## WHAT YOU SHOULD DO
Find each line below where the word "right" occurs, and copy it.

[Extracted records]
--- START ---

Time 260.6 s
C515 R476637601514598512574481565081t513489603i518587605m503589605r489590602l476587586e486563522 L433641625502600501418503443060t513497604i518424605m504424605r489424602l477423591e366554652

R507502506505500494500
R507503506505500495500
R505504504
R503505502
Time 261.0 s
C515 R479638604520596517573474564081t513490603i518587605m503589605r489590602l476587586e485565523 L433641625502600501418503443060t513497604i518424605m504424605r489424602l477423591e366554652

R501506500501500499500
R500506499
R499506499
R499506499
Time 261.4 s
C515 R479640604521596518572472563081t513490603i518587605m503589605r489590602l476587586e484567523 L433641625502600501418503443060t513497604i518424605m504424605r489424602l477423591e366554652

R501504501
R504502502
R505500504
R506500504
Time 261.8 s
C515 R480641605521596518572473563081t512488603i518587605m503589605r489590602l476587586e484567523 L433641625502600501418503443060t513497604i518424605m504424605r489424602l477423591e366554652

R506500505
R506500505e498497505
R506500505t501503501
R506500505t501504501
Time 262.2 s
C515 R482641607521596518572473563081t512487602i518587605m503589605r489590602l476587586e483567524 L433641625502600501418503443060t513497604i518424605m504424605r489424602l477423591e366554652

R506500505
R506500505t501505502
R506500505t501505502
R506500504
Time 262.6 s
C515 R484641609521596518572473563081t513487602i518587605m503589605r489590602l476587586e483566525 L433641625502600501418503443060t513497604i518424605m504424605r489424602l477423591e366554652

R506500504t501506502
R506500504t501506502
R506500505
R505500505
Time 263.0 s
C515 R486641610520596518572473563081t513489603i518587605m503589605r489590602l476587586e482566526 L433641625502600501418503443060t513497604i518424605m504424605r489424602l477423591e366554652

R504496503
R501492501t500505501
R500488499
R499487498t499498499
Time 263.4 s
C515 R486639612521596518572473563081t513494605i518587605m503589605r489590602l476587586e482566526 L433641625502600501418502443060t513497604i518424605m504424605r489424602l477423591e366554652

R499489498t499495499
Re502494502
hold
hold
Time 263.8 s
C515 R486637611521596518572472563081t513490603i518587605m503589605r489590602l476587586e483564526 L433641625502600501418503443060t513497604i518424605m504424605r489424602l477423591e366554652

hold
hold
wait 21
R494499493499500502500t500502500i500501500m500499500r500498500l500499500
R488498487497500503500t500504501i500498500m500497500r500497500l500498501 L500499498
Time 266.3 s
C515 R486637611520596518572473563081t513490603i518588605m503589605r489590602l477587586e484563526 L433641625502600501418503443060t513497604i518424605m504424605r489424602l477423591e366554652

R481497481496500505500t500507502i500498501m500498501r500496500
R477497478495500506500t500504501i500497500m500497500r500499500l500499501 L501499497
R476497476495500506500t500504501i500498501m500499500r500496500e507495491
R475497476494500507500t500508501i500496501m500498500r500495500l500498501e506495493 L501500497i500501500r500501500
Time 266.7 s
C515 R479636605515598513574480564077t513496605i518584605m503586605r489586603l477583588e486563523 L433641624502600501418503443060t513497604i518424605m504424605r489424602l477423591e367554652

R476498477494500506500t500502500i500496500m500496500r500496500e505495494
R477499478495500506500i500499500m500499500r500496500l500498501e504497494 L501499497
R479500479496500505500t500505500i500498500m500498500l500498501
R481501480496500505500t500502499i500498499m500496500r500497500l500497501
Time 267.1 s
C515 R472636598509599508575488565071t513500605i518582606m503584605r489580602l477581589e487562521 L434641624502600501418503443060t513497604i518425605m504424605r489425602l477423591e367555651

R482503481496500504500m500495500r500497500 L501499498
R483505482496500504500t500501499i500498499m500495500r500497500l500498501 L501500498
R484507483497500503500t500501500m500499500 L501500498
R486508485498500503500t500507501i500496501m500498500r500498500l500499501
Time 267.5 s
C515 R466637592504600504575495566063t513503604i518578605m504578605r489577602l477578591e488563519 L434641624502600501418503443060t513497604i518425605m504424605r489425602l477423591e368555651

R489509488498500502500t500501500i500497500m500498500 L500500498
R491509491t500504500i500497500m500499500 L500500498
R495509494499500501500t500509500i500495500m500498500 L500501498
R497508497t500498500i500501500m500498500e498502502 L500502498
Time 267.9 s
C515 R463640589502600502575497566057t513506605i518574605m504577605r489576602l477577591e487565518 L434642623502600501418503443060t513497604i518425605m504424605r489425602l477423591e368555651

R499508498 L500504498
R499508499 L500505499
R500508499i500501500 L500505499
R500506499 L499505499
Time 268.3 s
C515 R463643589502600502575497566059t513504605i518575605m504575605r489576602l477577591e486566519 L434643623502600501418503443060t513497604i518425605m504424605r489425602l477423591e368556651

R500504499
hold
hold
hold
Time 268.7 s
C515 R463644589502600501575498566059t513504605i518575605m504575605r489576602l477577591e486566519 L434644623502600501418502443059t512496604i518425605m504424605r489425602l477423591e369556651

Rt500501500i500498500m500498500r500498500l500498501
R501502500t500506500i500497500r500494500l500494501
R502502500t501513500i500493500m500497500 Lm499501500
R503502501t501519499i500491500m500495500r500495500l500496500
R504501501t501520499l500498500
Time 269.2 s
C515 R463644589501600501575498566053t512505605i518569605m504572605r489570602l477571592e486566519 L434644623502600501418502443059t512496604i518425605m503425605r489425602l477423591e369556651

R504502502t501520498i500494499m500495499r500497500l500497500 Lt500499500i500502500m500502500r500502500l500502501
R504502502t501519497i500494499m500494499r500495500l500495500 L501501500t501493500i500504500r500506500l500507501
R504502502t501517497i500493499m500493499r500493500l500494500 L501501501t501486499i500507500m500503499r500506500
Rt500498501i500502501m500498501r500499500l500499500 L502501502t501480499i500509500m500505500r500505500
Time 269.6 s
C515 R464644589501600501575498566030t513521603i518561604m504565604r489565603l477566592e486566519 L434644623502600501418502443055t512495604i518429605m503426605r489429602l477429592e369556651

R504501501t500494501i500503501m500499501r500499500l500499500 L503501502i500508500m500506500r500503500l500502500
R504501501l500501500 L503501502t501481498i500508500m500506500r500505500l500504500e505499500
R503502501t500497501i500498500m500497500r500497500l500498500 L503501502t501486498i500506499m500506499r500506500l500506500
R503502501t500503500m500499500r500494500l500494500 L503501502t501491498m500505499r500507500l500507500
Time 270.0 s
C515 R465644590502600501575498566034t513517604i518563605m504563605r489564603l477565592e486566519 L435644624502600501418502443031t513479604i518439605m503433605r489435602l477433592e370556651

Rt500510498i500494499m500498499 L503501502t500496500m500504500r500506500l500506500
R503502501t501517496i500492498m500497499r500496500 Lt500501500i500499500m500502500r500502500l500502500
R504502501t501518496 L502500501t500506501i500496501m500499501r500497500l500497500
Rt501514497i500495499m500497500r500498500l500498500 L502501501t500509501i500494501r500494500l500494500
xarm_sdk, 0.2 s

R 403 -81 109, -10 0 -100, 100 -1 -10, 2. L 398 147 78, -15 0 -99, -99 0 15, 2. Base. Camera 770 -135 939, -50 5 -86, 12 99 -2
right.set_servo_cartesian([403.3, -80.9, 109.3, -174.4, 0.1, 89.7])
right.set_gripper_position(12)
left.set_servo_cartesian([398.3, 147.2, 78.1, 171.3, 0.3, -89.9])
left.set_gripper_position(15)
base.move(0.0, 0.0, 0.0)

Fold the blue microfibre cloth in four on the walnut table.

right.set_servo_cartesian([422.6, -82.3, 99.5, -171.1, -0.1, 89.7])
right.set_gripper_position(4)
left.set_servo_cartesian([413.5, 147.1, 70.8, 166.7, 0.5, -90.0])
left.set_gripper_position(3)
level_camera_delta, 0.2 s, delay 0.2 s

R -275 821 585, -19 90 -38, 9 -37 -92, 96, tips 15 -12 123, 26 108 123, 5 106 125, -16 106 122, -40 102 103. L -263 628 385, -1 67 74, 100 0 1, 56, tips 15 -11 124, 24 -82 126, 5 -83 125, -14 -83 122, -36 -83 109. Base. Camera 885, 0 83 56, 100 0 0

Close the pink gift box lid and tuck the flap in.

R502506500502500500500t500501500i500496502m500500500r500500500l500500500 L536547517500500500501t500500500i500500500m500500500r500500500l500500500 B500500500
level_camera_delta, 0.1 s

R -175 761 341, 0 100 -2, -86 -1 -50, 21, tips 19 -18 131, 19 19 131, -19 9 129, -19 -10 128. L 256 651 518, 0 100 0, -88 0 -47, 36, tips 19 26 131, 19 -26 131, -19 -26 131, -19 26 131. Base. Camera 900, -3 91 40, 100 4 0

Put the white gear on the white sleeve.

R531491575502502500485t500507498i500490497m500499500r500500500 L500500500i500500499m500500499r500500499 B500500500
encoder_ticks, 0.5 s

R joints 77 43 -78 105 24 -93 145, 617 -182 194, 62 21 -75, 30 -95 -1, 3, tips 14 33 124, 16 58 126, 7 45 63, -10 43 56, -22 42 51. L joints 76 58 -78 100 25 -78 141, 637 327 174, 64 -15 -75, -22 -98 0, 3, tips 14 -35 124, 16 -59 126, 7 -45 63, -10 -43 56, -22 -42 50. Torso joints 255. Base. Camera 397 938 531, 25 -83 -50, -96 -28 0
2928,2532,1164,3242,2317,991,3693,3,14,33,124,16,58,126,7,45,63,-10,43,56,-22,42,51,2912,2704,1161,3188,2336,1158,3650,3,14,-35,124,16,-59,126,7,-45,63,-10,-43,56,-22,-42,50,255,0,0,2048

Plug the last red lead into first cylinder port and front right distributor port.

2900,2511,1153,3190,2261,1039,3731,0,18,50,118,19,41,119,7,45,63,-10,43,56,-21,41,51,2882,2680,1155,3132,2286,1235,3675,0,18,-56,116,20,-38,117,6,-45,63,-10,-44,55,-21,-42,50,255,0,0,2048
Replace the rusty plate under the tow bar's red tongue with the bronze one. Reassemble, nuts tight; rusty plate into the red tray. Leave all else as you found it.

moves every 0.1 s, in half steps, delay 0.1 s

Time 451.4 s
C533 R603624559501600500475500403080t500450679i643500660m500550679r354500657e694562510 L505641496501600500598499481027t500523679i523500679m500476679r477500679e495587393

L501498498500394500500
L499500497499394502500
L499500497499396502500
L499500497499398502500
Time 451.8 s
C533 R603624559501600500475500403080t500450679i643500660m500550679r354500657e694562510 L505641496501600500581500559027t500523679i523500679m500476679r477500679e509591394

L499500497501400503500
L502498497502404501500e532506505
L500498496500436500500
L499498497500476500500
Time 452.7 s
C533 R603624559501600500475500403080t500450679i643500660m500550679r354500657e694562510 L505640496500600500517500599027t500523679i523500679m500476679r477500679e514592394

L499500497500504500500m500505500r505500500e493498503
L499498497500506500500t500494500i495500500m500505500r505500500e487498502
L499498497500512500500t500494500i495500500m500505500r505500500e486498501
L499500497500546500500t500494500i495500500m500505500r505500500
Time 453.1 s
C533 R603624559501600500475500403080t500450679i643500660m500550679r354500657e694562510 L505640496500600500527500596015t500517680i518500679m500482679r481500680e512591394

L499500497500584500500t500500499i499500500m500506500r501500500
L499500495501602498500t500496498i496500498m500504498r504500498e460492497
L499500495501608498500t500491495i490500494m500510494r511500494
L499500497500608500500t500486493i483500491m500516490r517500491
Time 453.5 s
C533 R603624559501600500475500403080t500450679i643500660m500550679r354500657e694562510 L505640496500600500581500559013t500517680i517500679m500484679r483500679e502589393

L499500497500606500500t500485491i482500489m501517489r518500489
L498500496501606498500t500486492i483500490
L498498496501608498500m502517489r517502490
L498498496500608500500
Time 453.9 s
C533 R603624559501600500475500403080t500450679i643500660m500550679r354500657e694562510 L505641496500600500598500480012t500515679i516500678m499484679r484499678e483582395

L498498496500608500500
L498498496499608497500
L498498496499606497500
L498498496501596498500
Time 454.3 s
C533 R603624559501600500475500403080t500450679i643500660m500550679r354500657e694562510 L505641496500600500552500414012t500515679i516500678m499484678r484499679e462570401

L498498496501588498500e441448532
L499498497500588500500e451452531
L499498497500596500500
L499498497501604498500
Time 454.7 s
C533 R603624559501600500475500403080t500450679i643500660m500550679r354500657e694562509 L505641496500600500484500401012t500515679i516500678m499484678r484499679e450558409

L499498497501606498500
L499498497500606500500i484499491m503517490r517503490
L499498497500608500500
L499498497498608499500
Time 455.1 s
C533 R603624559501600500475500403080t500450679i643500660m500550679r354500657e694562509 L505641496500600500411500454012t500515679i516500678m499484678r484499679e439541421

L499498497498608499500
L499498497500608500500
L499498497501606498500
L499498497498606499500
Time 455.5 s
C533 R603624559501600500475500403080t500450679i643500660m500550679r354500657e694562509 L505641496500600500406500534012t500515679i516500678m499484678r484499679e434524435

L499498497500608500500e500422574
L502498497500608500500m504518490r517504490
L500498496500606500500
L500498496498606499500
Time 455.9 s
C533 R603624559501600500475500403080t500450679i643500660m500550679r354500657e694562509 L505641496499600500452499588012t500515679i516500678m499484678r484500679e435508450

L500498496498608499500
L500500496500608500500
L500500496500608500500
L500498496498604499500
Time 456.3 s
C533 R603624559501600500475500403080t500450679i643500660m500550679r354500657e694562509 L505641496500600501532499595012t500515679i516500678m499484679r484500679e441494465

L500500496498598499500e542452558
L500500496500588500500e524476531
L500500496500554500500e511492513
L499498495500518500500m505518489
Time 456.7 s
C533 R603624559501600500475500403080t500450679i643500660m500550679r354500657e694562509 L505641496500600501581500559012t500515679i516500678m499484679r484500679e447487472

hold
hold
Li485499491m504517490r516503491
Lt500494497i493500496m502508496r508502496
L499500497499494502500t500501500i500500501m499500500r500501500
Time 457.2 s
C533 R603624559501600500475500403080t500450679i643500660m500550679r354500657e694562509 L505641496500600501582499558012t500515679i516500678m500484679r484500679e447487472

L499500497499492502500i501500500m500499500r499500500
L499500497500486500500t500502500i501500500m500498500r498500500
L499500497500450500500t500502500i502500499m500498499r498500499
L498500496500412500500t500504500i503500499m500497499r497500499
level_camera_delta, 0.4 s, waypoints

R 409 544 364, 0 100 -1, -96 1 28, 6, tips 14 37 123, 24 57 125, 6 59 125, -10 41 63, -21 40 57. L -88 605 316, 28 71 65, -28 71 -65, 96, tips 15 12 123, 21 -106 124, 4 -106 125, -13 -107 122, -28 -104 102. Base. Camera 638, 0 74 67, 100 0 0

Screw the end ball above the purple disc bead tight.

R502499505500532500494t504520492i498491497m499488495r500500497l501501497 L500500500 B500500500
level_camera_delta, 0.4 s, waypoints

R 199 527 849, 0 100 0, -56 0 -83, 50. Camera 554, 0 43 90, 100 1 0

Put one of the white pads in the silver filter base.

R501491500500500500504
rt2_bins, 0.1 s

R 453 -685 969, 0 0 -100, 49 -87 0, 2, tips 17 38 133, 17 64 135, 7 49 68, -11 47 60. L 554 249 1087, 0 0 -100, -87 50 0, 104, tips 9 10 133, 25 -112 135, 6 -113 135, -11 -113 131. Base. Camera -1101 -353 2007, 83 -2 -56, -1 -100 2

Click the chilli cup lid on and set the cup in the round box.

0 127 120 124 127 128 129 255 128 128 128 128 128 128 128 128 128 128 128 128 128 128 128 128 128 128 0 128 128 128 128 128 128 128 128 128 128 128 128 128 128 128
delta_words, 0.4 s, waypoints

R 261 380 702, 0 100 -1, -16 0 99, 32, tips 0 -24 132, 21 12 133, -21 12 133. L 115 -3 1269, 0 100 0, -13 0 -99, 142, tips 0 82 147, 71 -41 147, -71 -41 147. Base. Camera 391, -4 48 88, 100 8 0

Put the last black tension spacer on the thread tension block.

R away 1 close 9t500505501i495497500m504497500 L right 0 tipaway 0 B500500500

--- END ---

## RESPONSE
right.set_servo_cartesian([403.3, -80.9, 109.3, -174.4, 0.1, 89.7])
right.set_gripper_position(12)
right.set_servo_cartesian([422.6, -82.3, 99.5, -171.1, -0.1, 89.7])
right.set_gripper_position(4)
Plug the last red lead into first cylinder port and front right distributor port.
R away 1 close 9t500505501i495497500m504497500 L right 0 tipaway 0 B500500500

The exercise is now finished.